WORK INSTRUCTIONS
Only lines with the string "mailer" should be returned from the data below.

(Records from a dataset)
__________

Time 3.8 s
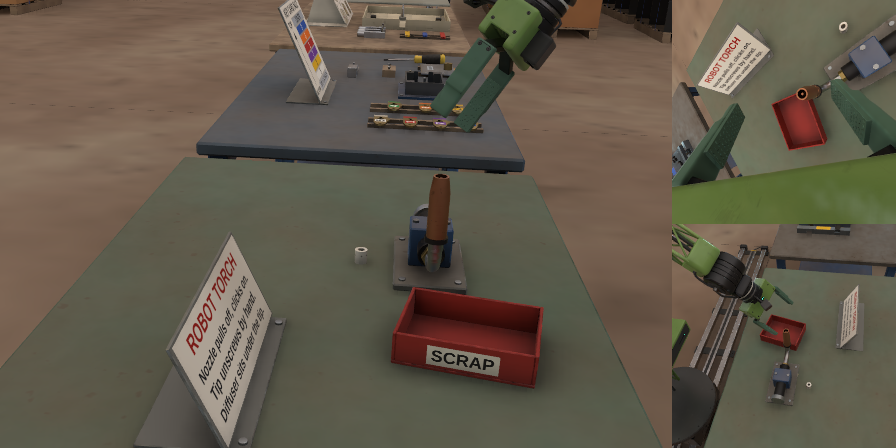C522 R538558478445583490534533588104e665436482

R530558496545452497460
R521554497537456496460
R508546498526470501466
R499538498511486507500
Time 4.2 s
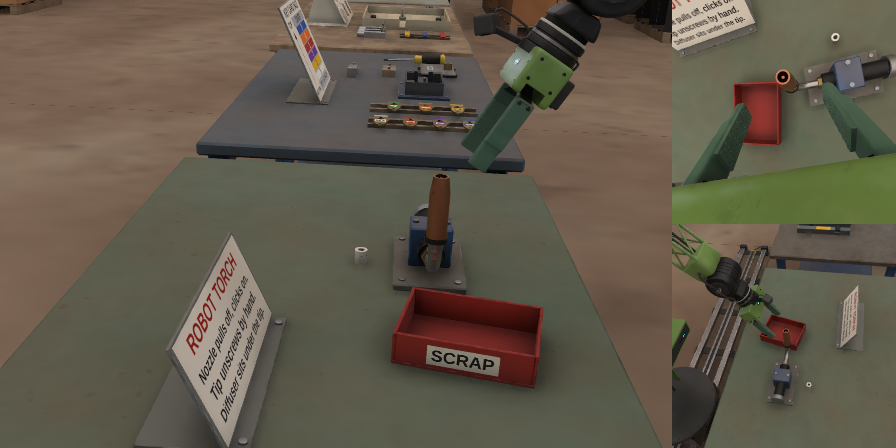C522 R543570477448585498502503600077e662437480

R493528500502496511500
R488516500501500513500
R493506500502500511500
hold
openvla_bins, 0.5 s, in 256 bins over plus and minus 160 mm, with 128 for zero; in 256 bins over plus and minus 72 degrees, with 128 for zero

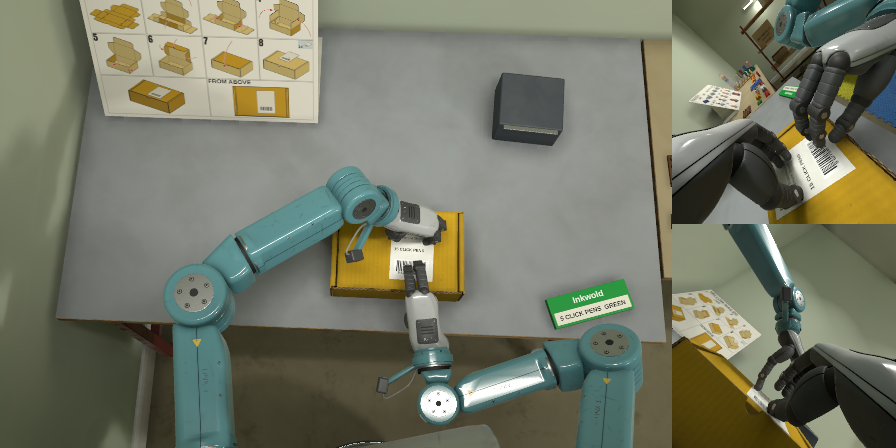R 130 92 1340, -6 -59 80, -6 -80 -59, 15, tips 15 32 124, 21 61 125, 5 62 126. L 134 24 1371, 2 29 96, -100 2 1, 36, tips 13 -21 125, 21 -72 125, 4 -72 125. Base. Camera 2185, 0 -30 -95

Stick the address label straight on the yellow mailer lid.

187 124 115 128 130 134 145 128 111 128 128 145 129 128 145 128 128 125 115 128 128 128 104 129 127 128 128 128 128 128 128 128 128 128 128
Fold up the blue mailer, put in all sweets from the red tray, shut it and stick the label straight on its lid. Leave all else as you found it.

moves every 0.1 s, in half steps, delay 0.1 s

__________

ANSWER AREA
Stick the address label straight on the yellow mailer lid.
Fold up the blue mailer, put in all sweets from the red tray, shut it and stick the label straight on its lid. Leave all else as you found it.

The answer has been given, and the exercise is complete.